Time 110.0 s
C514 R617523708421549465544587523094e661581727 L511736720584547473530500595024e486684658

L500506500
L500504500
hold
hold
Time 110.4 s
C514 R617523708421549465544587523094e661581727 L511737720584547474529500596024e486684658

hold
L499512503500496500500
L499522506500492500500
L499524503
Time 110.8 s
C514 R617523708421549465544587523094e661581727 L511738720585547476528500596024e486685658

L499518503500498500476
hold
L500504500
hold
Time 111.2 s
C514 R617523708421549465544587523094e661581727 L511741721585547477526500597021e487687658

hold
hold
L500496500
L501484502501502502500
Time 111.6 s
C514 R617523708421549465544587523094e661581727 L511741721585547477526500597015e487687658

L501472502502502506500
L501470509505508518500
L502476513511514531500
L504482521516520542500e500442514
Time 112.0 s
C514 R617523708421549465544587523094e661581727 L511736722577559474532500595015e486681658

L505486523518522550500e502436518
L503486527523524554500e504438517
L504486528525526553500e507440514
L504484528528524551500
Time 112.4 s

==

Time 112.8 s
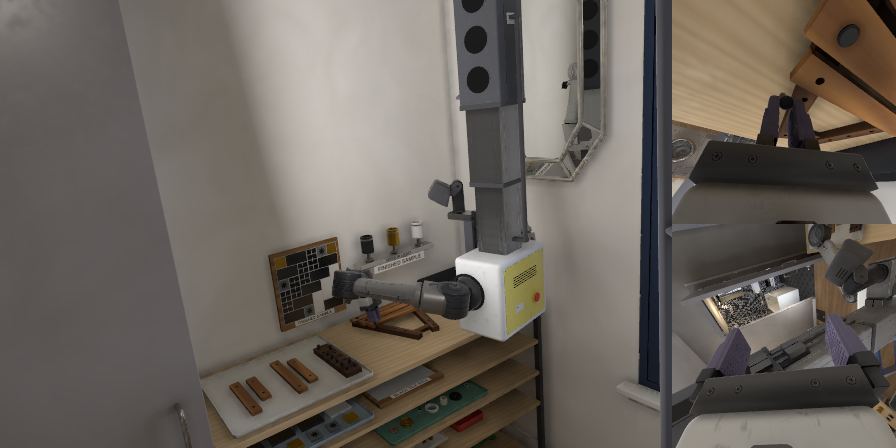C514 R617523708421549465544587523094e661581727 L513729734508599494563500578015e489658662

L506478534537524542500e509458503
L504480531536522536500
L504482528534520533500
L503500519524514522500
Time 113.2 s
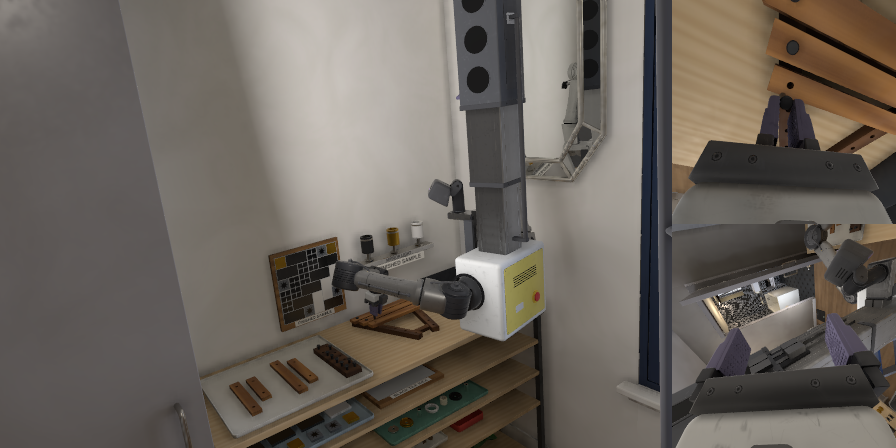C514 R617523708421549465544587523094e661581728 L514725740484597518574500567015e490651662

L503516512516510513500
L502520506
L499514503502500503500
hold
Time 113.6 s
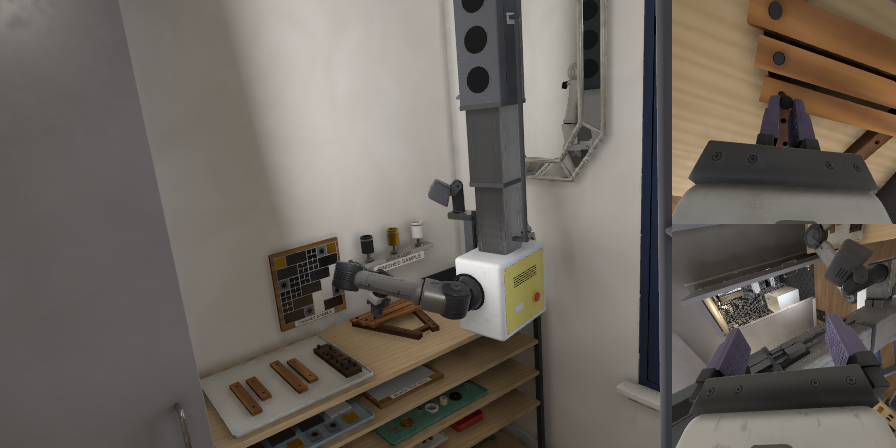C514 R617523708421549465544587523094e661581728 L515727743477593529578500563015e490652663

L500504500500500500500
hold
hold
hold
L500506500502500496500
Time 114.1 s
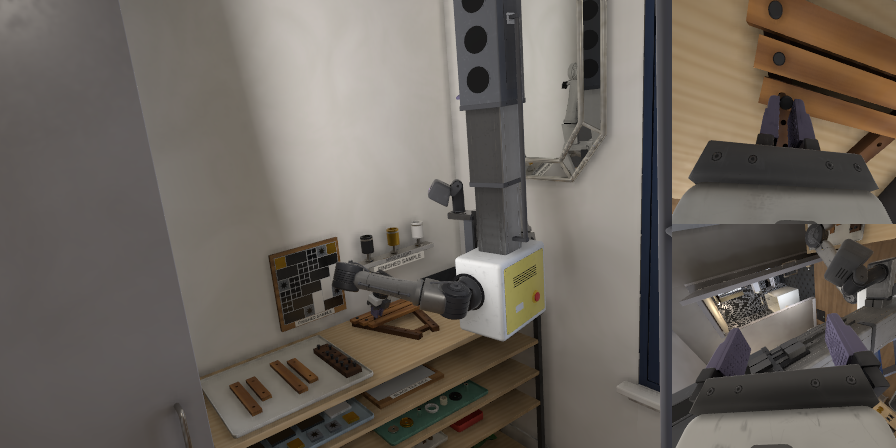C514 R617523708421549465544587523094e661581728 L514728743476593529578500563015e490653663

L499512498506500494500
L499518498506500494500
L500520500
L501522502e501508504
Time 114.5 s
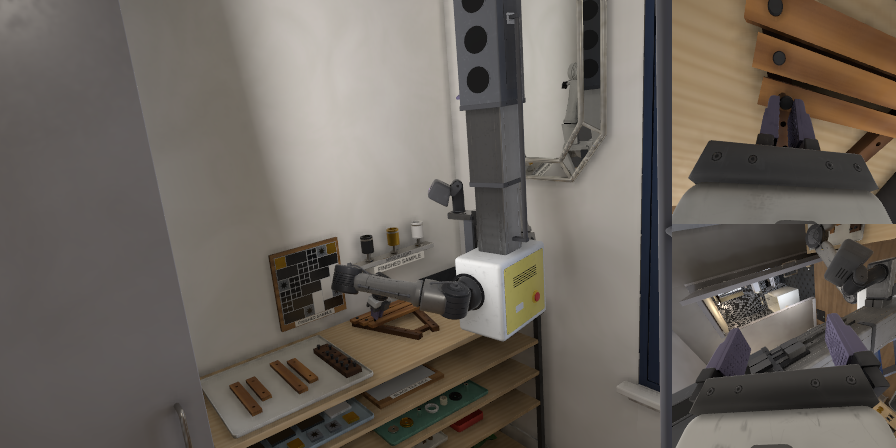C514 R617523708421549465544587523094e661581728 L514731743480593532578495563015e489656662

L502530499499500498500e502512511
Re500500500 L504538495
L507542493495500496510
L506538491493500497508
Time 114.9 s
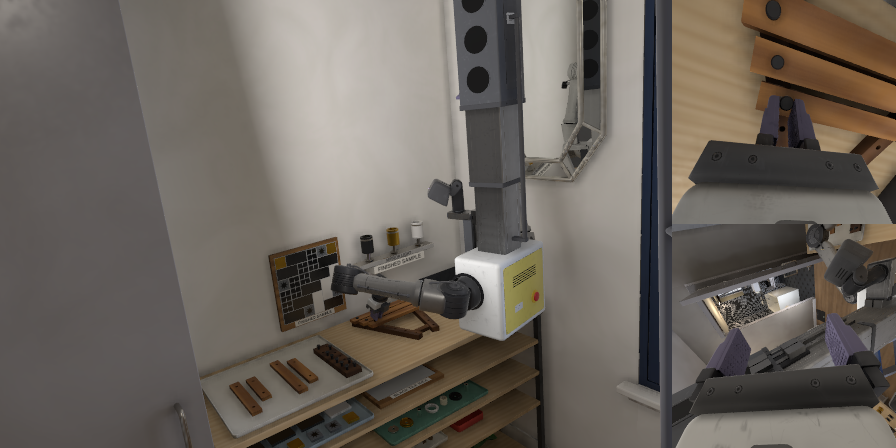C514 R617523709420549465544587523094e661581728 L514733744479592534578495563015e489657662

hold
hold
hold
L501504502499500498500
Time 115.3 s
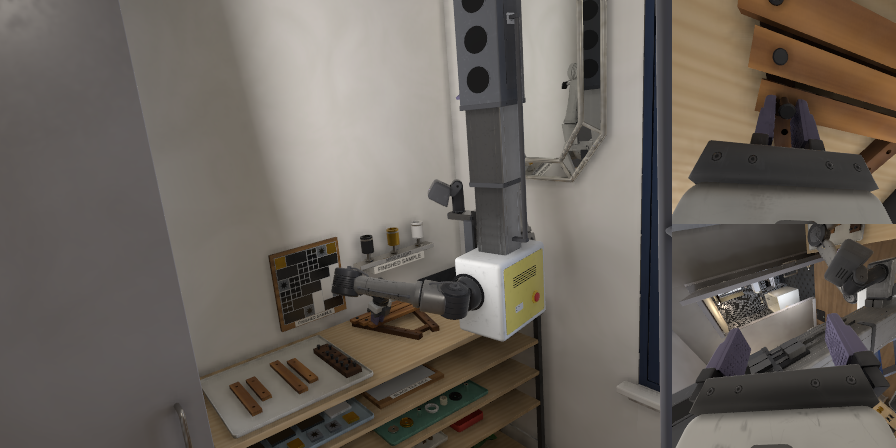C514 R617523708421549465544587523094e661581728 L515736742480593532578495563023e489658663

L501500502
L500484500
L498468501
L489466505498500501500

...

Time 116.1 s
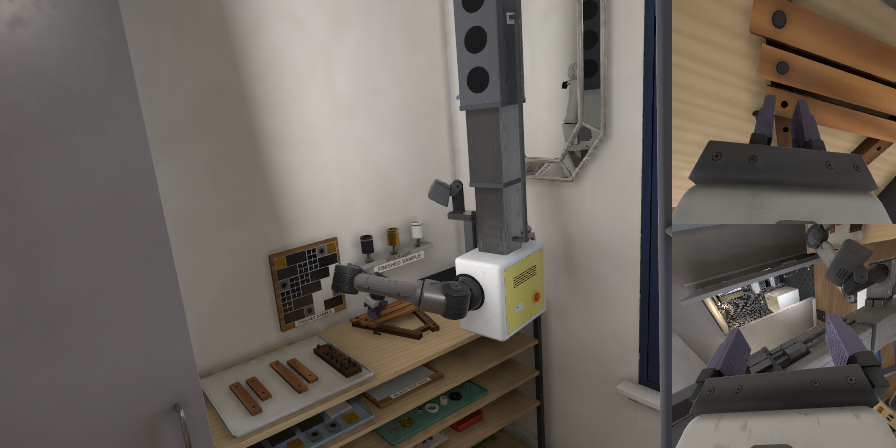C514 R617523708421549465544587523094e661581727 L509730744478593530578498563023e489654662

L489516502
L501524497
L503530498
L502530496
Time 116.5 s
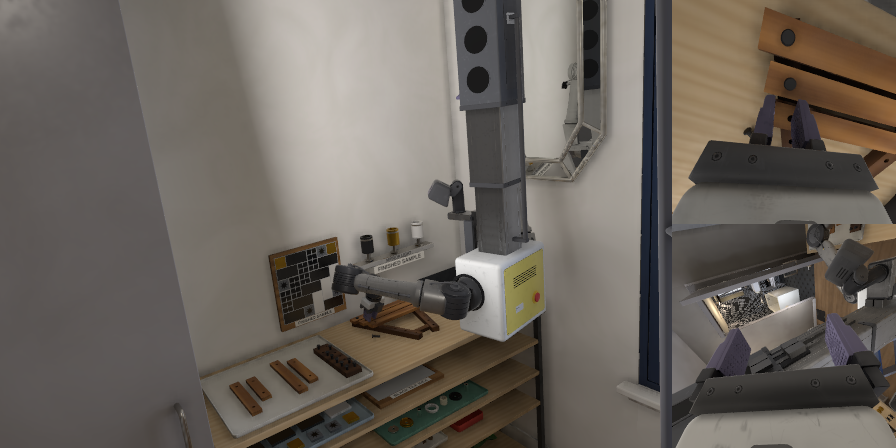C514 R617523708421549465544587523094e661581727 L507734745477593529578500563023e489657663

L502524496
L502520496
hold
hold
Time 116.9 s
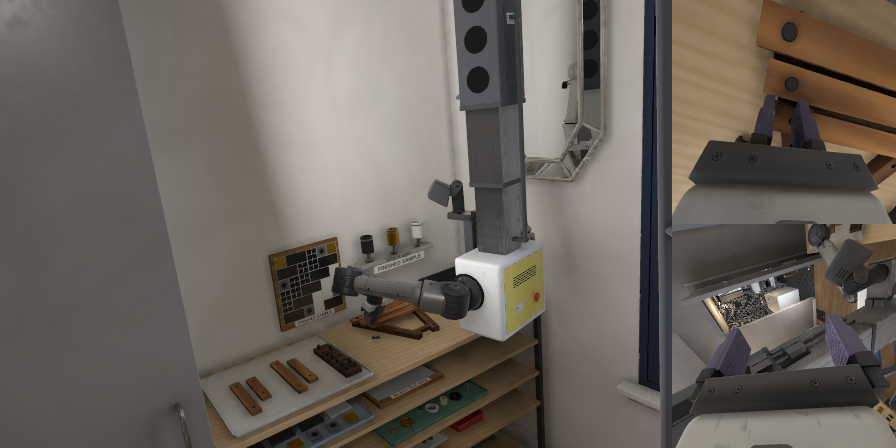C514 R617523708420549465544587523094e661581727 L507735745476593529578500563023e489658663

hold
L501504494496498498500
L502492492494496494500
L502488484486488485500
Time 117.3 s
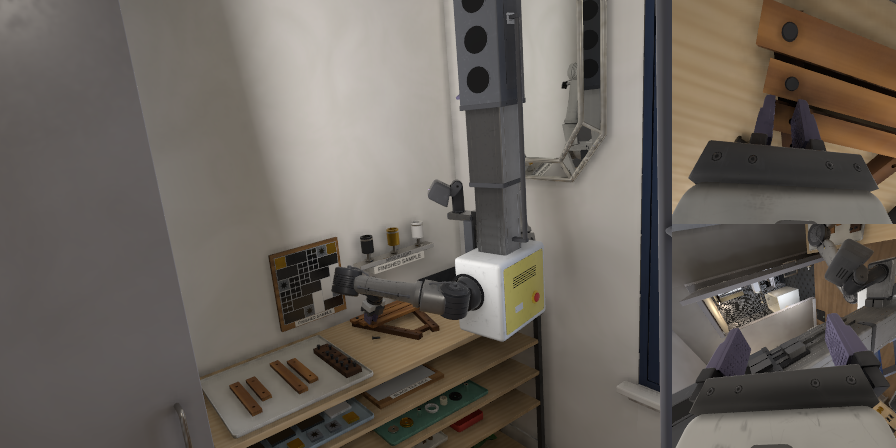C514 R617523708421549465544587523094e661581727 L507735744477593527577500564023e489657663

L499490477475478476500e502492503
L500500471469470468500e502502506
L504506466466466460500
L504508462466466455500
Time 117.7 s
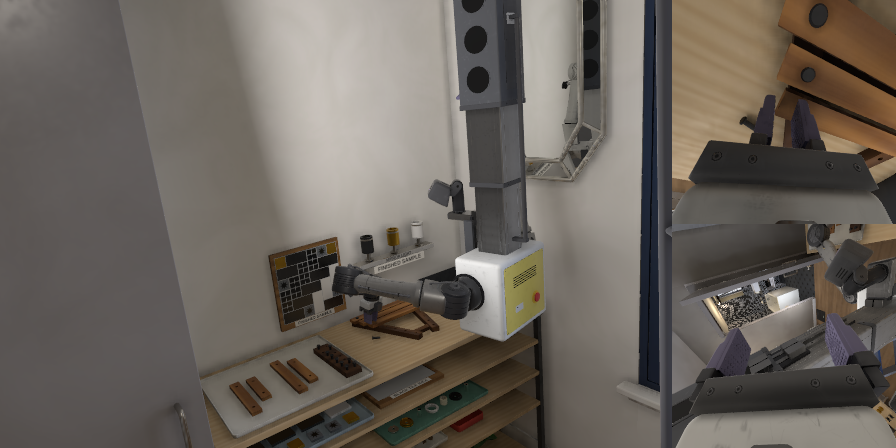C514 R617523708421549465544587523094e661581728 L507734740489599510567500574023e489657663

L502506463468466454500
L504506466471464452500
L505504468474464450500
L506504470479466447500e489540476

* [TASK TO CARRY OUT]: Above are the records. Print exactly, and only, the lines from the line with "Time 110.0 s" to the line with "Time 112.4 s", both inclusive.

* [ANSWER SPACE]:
Time 110.0 s
C514 R617523708421549465544587523094e661581727 L511736720584547473530500595024e486684658

L500506500
L500504500
hold
hold
Time 110.4 s
C514 R617523708421549465544587523094e661581727 L511737720584547474529500596024e486684658

hold
L499512503500496500500
L499522506500492500500
L499524503
Time 110.8 s
C514 R617523708421549465544587523094e661581727 L511738720585547476528500596024e486685658

L499518503500498500476
hold
L500504500
hold
Time 111.2 s
C514 R617523708421549465544587523094e661581727 L511741721585547477526500597021e487687658

hold
hold
L500496500
L501484502501502502500
Time 111.6 s
C514 R617523708421549465544587523094e661581727 L511741721585547477526500597015e487687658

L501472502502502506500
L501470509505508518500
L502476513511514531500
L504482521516520542500e500442514
Time 112.0 s
C514 R617523708421549465544587523094e661581727 L511736722577559474532500595015e486681658

L505486523518522550500e502436518
L503486527523524554500e504438517
L504486528525526553500e507440514
L504484528528524551500
Time 112.4 s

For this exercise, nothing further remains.